La Coordination nationale des organisations de la société civile pour la réponse communautaire multisectorielle aux épidémies en République du Congo (Cnore), en partenariat avec l’association international russe Globus, a organisé le 17 juillet à Brazzaville, une session de formation et d’information sur la prévention, la détection et la réponse contre le virus Ebola.
La formation visait à renforcer les capacités des leaders communautaires, à les sensibiliser aux risques et aux mesures préventives, mais aussi à favoriser la mobilisation des populations pour l’adoption de pratiques préventives et l’identification des cas suspects. Pour les organisateurs, l’objectif est de soutenir le système national de préparation, de détection et de réponse face au virus Ebola qui est actuellement au porte de nos frontières, précisément en RDC.
Dans son discours d’ouverture, le coordonnateur national de la Cnore, Markos Hollat-Louis a rappelé le contexte sanitaire préoccupant dans lequel le Congo est exposé avec un risque d’intrusion de la maladie sur le territoire national.
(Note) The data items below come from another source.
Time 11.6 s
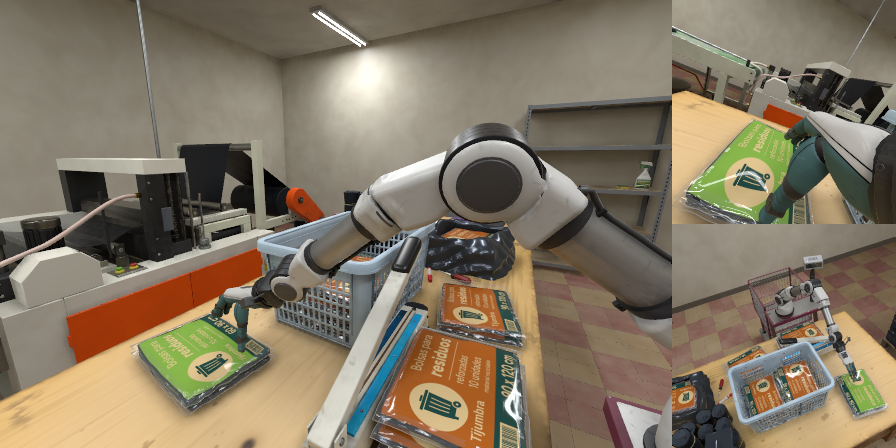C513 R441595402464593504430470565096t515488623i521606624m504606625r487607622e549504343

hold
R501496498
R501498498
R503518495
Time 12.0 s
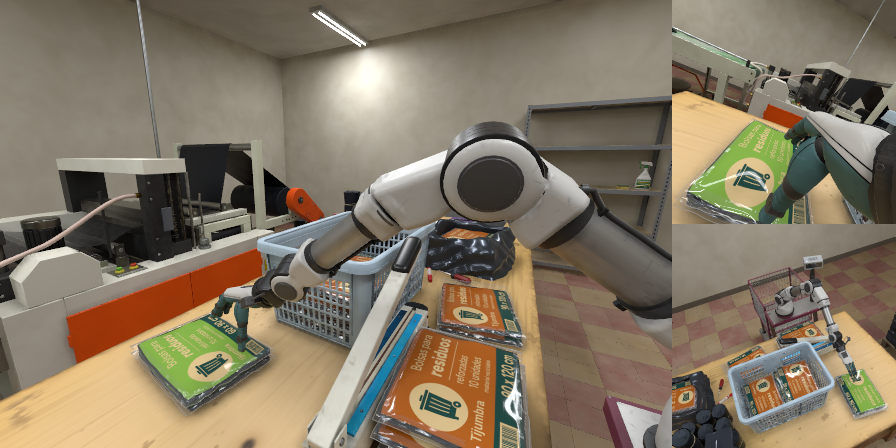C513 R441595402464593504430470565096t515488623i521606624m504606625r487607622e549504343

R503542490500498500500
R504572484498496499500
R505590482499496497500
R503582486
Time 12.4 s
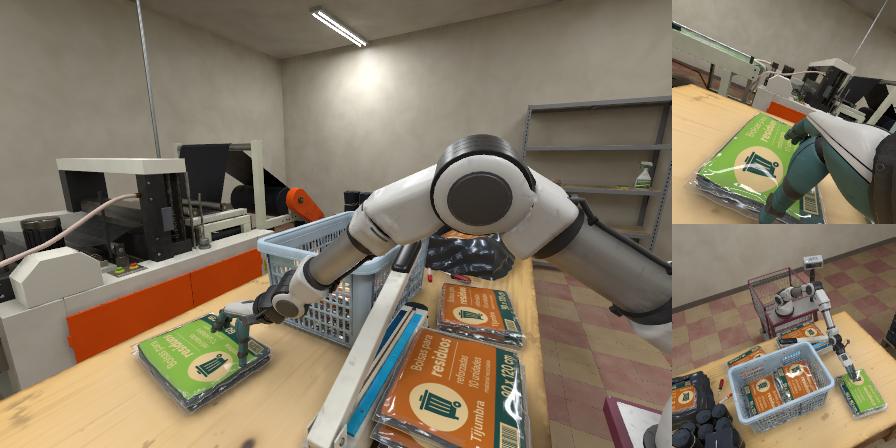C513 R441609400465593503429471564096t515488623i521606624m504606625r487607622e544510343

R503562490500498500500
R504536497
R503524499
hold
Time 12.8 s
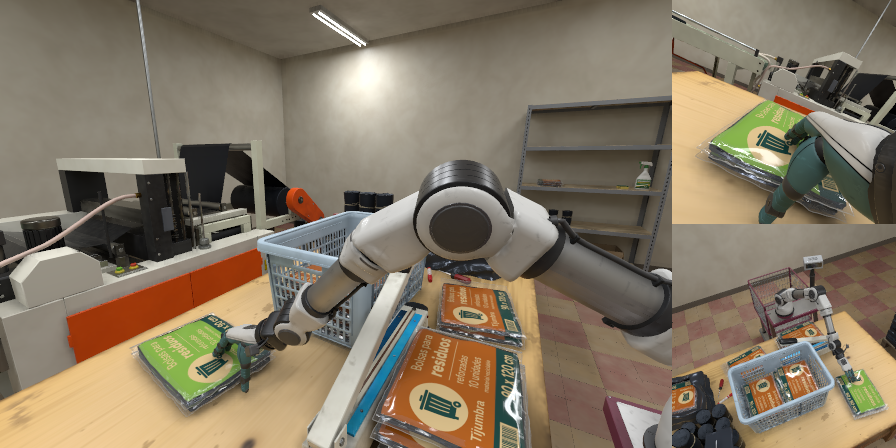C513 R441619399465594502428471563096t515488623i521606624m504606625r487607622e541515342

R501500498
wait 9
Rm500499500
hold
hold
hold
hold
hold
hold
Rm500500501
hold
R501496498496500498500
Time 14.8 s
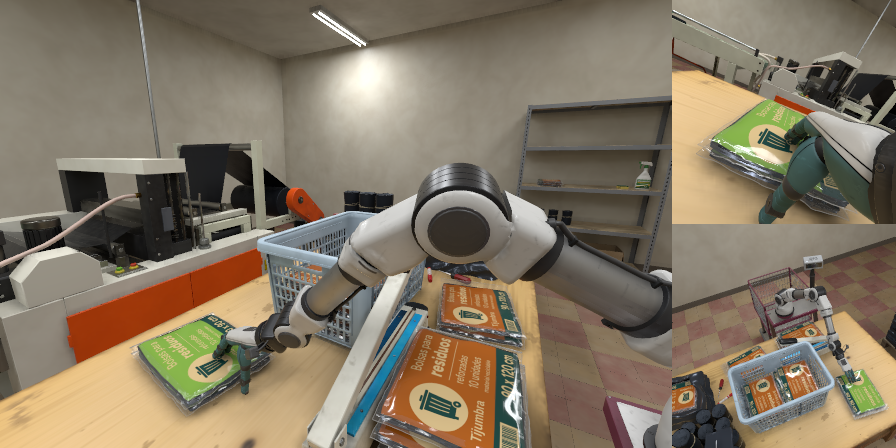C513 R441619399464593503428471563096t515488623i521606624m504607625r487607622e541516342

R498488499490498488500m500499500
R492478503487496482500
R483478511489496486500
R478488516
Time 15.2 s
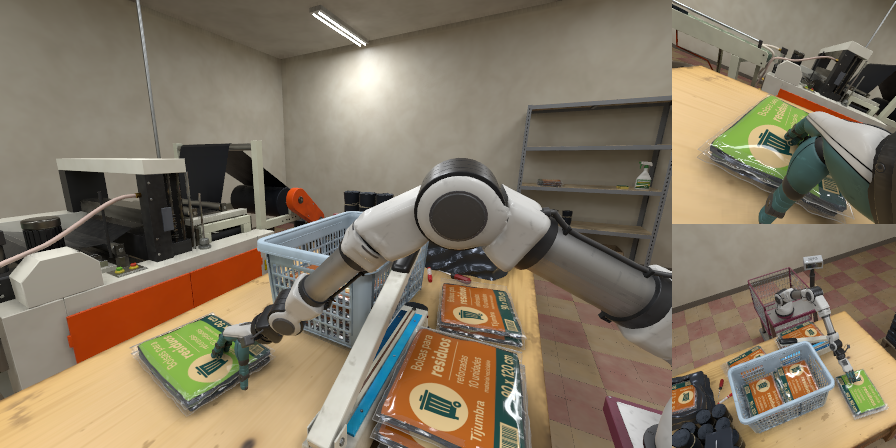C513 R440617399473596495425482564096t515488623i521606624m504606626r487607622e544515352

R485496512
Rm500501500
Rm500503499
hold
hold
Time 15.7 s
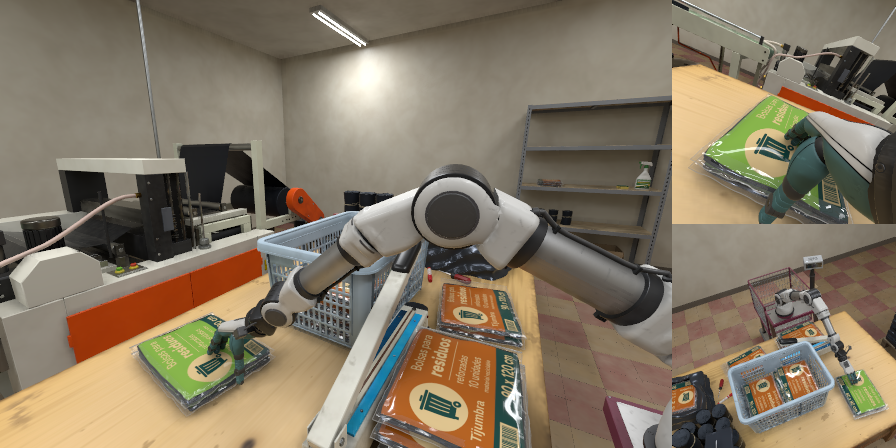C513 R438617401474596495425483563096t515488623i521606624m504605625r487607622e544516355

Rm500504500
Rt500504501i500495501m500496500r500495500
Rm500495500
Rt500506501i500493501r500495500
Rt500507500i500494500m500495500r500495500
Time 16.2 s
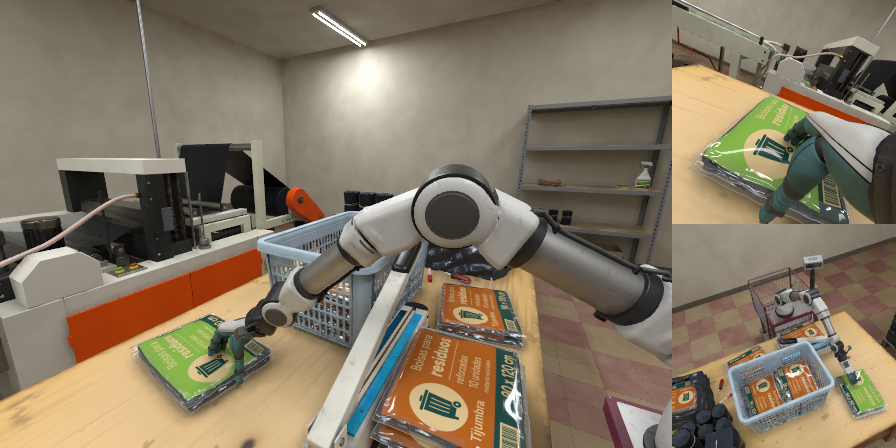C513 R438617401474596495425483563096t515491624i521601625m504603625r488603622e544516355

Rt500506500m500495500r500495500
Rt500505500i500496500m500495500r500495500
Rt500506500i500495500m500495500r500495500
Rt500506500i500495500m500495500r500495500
Pour lui, il faudrait renforcer les leaders des organisations, d’accompagner des pouvoir publics dans l’intensification de la surveillance épidémiologique et promouvoir la communication sur les risques et engagements communautaires. « Ce sont des outils qui joueront un rôle central dans la détection et la réponse au virus », a-t-il indiqué.
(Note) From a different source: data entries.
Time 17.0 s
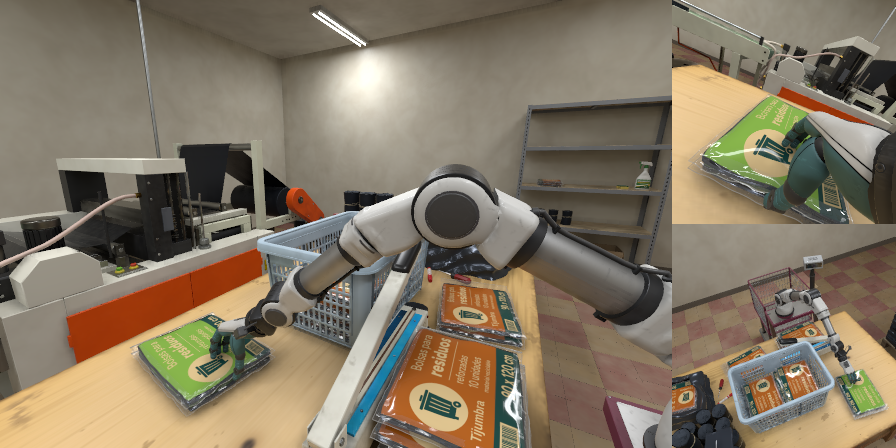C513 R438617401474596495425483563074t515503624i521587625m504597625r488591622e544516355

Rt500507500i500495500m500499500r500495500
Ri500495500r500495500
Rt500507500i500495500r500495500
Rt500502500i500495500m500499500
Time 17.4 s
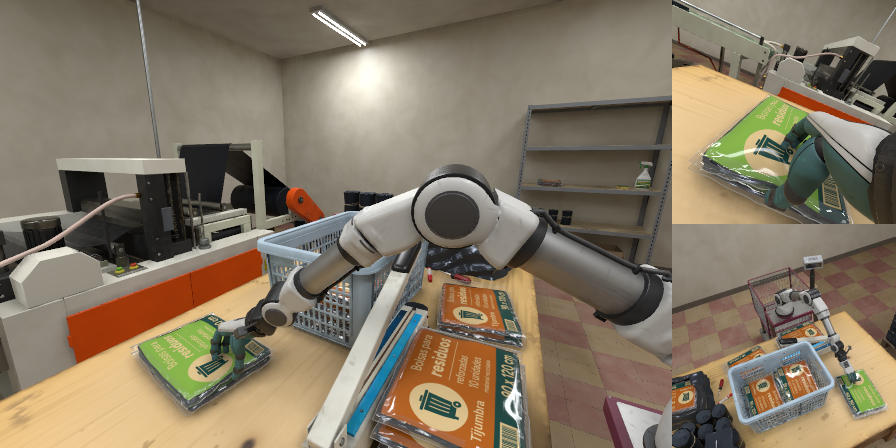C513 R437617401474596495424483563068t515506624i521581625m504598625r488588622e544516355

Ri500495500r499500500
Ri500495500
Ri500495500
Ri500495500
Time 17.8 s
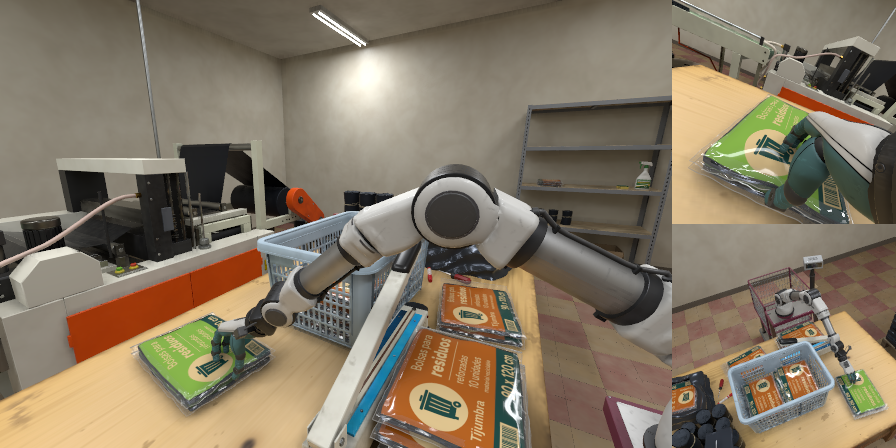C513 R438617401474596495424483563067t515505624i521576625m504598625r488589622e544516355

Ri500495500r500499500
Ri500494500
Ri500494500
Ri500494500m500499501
Le coordonnateur souligne cependant que cette maladie ne devrait pas occulter l’urgence sur l’épidémie du choléra, qui a causé plus de 100 décès depuis le 26 juillet 2026. Il rappelle que les connaissances acquises lors de cette formation, couplées avec celle déjà maîtrisée sur le choléra, permettront à cet effet de prévenir l’introduction d’Ebola et de briser la chaîne de transmission du choléra.
L’initiative de cette session résulte de la volonté commune de deux structures de la société civile, l’une congolaise et l’autre russe qui s’inscrit dans le cadre des bonnes relations entretenues entre les deux pays. Dans le domaine sanitaire, cette coopération conduit comme exemple en 2025 à un don de la Russie de deux laboratoires mobiles.
L’association Globus, active au Congo depuis 2025, a présenté les résultats de ses activités dans le domaine de la santé et de la prévention. Elle a notamment fait la démonstration d’une plateforme numérique utilisée pour mettre en œuvre les objectifs fixés lors de la conférence. Par cette méthode, plus de 300 000 habitants ont eu l’accès à de l’eau potable, des cours d’informatique et de la langue russe, ainsi que sur l’éducation sanitaire et les gestes de premiers secours ont été enseignés à la population de Brazzaville grâce au soutien du Cnore et de la Croix-Rouge.
Globus soutient également la plateforme numérique « Congo Future », qui compte plus de 5 000 jeunes engagés dans des actions solidaires à travers le pays. L’association organise des événements culturels pour faire découvrir la culture et les traditions russes aux Congolais. « L'association Globus est toujours ouverte aux initiatives créatives et est prête à une collaboration fructueuse », a indiqué son représentant, Maksim Abramovski.
Prenant la parole pour lancer officiellement la formation, le secrétaire permanent du Conseil consultatif de la société civile et des organisations non gouvernementales (CCSV-ONG), Céphas Germain Ewangui, a exprimé sa satisfaction de constater qu’une des plateformes de la société civile s’est alignée au premier plan pour aider le ministère de la Santé à faire face à cette menace énorme. Il a également salué l’arrivée de Globus aux côtés des organisations congolaises, comme une conséquence des étroites relations d’amitié entre le Congo et la Russie.
Cependant, face à l’urgence sanitaire, le risque est réel, a rappelé le secrétaire permanent du CCSV-ONG. « Si le Congo partage des frontières avec cinq États, c’est uniquement avec la RDC qu’elle a une si longue frontière de 2410 kilomètres. Le risque est donc énorme », a-t-il dit, invitant alors tous les participants à accorder une attention soutenue à cette formation pour se déployer utilement sur le terrain.
Les organisateurs ont souligné la poursuite de cette session dans les autres localités du pays, suivie d’une campagne de sensibilisation spécifique auprès des leaders communautaires et religieux.